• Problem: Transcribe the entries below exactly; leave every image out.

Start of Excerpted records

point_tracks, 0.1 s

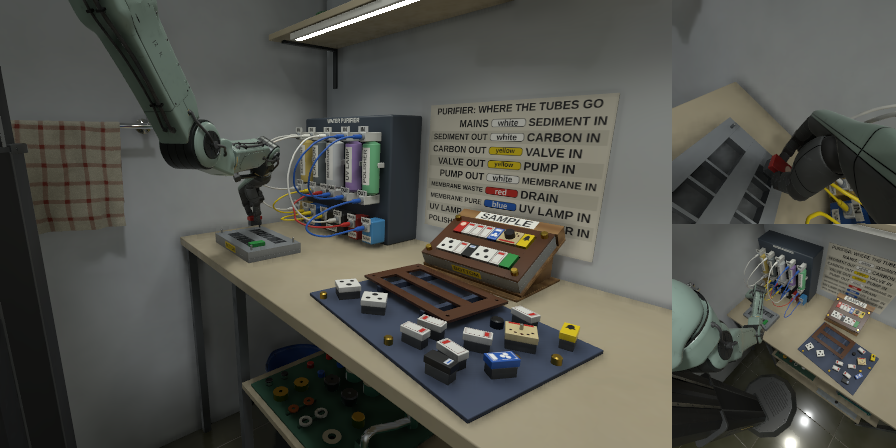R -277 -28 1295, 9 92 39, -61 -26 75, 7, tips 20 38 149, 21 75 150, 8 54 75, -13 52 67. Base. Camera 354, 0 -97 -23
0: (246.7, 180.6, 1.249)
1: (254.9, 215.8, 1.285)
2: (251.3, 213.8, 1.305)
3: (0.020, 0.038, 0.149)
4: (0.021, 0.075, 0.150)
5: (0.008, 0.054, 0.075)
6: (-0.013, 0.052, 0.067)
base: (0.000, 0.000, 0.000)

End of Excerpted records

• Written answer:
point_tracks, 0.1 s

R -277 -28 1295, 9 92 39, -61 -26 75, 7, tips 20 38 149, 21 75 150, 8 54 75, -13 52 67. Base. Camera 354, 0 -97 -23
0: (246.7, 180.6, 1.249)
1: (254.9, 215.8, 1.285)
2: (251.3, 213.8, 1.305)
3: (0.020, 0.038, 0.149)
4: (0.021, 0.075, 0.150)
5: (0.008, 0.054, 0.075)
6: (-0.013, 0.052, 0.067)
base: (0.000, 0.000, 0.000)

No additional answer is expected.